Preprocessing of single cell multiplexed image data

Reading Data

SpatialTis prepared a preprocessing module to help you convert your data into AnnData. Currently, SpatialTis can read single cell information from multichannel image file with mask image prepared. For example, technology like Imaging mass cytometry (IMC) and Multiplexed ion beam imaging (MIBI). For other spatial single-cell technologies, it’s easy to transform your expression matrix into AnnData.

  • Input data must contain in one entry folder

  • Each ROI must store in separated sub-folders with its mask image

  • The structure must organized as your experiments.

Let’s say your file structure look like this:

Data
├── Patient1
│   ├── Sample1
│   │   ├── ROI1
│   │   ├── ROI2
│   ├──Sample2
│   │   ├── ROI1
│   │   ├── ROI2
│   └──Sample3
│       ├── ROI1
│       └── ROI2
├── Patient2
├── Patient3
└── ...

In each one of the ROI folders contains two data files:

  • One mask image file

  • One stacked channels image file

There should always be a mask image that tells SpatialTis how each cell looks like, SpatialTis CAN’T do segmentation.

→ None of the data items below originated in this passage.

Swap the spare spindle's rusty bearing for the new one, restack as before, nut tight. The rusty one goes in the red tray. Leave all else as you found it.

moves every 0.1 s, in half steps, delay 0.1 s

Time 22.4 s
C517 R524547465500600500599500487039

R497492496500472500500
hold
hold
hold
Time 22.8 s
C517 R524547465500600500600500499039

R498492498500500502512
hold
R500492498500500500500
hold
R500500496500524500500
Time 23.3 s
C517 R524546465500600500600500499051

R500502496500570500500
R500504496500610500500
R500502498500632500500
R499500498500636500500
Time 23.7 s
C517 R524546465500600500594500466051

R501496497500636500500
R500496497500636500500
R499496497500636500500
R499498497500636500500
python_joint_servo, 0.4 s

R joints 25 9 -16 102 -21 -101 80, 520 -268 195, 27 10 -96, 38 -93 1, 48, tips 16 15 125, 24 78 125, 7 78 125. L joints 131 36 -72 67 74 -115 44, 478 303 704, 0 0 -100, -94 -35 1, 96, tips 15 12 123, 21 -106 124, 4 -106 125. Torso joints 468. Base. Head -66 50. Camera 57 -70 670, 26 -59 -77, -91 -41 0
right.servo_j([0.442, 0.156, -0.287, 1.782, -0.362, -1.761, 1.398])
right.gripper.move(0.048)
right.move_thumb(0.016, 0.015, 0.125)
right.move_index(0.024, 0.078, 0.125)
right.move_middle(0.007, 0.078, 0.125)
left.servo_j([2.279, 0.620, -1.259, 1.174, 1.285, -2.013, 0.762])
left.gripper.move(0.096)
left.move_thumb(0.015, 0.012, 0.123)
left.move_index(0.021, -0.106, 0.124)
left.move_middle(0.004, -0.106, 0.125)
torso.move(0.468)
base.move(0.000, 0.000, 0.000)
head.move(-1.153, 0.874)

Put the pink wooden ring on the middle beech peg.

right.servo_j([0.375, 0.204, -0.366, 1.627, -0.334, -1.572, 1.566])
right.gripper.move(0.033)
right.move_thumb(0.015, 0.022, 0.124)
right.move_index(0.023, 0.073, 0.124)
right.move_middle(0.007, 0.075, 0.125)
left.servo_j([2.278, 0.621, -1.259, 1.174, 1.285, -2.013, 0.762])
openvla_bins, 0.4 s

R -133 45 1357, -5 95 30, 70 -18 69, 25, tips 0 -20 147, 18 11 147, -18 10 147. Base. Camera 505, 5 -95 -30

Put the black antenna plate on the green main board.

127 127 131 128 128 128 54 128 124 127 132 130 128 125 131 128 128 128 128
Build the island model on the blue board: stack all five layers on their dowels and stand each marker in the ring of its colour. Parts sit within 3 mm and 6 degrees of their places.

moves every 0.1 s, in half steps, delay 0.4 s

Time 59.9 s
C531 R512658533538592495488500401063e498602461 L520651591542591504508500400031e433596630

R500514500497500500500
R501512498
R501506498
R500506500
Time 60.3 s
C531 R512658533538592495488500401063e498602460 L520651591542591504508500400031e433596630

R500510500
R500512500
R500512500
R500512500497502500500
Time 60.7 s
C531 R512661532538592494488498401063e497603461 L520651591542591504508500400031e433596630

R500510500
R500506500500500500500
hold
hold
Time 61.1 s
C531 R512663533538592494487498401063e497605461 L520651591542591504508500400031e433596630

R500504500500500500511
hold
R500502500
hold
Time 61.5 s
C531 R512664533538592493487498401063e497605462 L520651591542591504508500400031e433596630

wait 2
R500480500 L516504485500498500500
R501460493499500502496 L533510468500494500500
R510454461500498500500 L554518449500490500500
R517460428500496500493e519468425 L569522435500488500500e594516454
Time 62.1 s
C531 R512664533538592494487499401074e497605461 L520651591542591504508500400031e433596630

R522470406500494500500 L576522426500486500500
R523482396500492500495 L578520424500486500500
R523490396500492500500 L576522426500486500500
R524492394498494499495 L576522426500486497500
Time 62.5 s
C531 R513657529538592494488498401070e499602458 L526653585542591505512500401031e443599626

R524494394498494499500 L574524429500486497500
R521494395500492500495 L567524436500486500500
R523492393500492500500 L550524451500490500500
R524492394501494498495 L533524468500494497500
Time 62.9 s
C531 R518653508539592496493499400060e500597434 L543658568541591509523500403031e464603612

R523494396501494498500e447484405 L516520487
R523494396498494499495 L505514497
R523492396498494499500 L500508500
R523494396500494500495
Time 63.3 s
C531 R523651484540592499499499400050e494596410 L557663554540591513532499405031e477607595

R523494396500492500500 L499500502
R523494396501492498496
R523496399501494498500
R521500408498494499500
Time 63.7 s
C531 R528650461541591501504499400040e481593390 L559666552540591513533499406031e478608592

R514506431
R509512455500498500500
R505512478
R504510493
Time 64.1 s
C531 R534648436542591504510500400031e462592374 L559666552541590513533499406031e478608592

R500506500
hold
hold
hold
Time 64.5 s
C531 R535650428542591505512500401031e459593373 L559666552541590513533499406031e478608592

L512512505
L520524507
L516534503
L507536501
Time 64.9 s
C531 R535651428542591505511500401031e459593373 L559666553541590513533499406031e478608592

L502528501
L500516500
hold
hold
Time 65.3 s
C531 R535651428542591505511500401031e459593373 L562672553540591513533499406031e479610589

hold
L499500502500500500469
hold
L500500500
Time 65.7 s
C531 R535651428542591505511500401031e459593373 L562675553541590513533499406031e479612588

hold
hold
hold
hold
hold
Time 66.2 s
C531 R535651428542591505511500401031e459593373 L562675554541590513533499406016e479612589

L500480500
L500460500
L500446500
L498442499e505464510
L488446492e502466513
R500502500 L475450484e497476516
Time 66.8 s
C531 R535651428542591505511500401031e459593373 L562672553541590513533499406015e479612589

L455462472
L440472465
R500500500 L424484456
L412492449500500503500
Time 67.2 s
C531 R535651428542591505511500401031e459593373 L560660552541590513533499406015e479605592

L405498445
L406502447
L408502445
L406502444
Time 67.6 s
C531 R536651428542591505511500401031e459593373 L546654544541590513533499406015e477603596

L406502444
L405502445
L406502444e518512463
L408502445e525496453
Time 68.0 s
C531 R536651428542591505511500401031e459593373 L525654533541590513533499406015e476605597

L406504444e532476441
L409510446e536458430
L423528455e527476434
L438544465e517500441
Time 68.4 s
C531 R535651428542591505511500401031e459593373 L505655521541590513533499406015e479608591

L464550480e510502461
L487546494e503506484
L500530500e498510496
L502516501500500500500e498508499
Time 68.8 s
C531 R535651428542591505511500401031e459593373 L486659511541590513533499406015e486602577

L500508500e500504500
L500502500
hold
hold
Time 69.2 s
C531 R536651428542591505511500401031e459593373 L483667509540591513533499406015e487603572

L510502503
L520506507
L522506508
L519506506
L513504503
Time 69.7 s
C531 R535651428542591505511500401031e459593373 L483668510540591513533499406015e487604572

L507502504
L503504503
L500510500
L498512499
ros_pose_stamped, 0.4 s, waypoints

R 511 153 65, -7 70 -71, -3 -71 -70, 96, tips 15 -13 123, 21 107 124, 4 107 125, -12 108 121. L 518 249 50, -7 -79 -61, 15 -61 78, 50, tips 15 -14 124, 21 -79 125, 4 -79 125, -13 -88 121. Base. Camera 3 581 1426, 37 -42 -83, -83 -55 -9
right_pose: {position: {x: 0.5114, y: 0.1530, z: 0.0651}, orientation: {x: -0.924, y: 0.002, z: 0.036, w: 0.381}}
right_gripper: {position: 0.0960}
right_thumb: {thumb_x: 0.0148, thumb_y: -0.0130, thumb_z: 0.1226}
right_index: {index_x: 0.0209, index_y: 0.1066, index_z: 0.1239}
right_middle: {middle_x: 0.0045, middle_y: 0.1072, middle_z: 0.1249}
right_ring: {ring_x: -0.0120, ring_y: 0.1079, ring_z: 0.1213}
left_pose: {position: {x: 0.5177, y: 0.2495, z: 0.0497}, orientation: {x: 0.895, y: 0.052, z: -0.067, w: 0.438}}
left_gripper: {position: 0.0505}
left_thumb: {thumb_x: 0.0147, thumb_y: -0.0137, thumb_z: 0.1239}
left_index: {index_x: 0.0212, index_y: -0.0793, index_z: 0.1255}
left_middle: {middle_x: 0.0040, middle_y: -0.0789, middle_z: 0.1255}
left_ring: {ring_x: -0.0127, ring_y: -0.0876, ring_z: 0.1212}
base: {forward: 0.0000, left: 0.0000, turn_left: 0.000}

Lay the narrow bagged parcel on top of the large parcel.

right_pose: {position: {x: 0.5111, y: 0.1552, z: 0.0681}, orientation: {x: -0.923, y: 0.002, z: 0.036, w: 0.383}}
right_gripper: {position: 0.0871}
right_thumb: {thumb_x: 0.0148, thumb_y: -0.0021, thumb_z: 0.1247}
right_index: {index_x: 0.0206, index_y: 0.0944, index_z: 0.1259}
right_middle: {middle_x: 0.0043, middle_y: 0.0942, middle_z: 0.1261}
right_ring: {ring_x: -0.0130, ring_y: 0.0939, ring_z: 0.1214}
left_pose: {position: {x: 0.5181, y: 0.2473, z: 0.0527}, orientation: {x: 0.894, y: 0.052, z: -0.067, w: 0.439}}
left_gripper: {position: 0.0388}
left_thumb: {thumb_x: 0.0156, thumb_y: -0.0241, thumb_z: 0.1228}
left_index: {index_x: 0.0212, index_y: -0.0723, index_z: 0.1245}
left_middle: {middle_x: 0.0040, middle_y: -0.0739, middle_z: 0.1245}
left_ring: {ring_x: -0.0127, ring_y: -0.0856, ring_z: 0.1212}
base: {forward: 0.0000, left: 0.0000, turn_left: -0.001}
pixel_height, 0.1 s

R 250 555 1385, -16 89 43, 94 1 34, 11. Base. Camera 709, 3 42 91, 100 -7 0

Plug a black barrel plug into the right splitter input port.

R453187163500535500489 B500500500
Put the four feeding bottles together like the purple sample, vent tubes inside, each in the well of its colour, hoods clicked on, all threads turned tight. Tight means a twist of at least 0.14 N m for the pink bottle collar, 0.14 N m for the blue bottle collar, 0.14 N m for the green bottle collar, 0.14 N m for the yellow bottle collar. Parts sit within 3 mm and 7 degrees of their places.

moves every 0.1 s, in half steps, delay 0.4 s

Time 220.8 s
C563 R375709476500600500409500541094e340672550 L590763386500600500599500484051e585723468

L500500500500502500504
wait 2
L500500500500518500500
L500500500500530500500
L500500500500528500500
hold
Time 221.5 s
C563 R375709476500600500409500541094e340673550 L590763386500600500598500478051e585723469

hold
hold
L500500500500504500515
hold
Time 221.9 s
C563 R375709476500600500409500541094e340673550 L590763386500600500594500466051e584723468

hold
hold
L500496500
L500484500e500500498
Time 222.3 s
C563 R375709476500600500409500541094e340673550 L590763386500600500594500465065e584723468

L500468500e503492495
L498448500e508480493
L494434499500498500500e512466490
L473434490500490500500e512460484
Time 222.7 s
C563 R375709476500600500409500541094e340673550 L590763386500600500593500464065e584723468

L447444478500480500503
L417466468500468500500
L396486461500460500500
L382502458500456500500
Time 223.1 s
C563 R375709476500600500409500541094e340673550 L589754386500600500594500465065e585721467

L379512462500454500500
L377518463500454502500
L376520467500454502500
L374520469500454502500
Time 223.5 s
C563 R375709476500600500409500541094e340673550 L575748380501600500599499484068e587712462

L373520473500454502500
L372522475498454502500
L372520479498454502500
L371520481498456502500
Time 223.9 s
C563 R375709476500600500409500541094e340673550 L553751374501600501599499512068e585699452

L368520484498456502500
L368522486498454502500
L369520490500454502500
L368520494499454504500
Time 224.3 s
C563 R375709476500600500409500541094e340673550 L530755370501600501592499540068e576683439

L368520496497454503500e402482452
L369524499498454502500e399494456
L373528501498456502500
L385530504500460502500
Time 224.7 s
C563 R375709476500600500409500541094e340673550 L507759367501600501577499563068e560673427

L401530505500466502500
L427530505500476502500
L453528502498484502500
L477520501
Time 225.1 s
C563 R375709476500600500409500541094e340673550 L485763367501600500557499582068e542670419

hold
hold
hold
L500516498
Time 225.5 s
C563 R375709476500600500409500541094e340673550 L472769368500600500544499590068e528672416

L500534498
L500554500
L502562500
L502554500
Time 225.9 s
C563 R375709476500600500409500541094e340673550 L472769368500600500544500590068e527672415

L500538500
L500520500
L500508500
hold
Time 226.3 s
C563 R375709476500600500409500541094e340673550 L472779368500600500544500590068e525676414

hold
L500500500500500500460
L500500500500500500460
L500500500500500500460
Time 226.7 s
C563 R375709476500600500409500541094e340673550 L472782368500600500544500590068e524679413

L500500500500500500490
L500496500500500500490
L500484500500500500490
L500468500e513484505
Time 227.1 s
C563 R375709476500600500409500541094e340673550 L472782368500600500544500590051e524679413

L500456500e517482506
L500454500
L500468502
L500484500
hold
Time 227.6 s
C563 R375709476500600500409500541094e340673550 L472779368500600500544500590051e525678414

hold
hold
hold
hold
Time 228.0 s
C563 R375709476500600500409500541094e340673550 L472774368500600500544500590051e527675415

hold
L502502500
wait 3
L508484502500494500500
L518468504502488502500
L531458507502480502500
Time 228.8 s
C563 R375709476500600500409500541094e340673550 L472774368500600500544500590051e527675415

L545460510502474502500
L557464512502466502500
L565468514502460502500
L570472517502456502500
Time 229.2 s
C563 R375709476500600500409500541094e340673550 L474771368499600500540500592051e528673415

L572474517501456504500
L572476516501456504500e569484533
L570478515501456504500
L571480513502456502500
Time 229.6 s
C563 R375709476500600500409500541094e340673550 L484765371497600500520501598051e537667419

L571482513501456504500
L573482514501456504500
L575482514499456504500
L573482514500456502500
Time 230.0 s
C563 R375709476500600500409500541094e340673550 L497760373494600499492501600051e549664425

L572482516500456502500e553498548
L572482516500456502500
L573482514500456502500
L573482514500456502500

If you image channels are stored in separated images, like below:

ROI1
├── Patient1_Body_ROI1_Dy161_CD20.tiff
├── Patient1_Body_ROI1_Dy162_CD8.tiff
├── Patient1_Body_ROI1_Dy164_CD99.tiff
├── Patient1_Body_ROI1_Er166_NFkB.tiff
├── ...
└── Patient1_Body_ROI1_mask.tiff

Please stacked them into single image file, your folder should eventually look like this:

ROI1
├── stacked.tiff
├── Patient1_Body_ROI1_mask.tiff
└── ...

First we need to specific the path of the entry folder of our data:

entry = '/Data'

And then, we need to describe how the experiment is designed. The names should be corresponded to each level of the folder, if you look back to the file tree that we show before, it’s easy to understand:

obs_name = ['Patient', 'Sample', 'ROI']

Another information is the markers data, it needs to be stored into a dataframe. This allow you to add as many columns as you want, for example you can add an extra “channels” columns. But remember the order of your markers must align with the layers’ order in your image file. Either following the order of channels or pages, depends on the structure of your .tiff:

channels = ['Dy161', 'Dy162', 'Dy164', 'Er166', ...]
markers = ['CD20', 'CD8', 'CD99', 'NFkB', ...]
var = pd.DataFrame({"channels":channels, "markers":markers})

Now, let’s read it out:

data = read_ROIs(entry, obs_name, var,
                 mask_pattern="mask", img_pattern="stacked")

You must noticed that there are another two arguments, mask_pattern allows you to tell SpatialTis which file is the mask image, in our example, file name contains “mask” will be used as mask image. The same for img_pattern, so if you have other files in the same directory, this will help SpatialTis identify which is mask image and which is data image.

Finally, we can start processing your images into anndata, the speed is related to the size of your image, in my own test an 1000*1000 ROI from IMC data takes ~15s:

data = data.to_anndata()

If you have a large dataset, you can set mp=True to enable parallel processing:

data = data.to_anndata(mp=True)

The default methods to determine the cell shape is “convex hull”, another option is “concave hull” (Determine cell shape). Although “concave hull” is going to give you more accurate shape, i strongly recommend using “convex hull”.

After the processing, make sure to save your data on the disk:

data.write(filename="sample.h5ad")

Let’s see what’s in the data:

print(data)
"""
AnnData object with n_obs × n_vars = 152037 × 36
    obs: 'Patient', 'Sample', 'ROI', 'area', 'cell_shape', 'centroid', 'eccentricity'
    var: 'channels', 'markers'
"""

This means there are 152037 cells with 36 markers. In the obs field, ‘Patients, ‘Sample’, ‘ROI’ are the names for different experiment condition, ‘area’, ‘cell_shape’, ‘centroid’, ‘eccentricity’ is calculated by SpatialTis.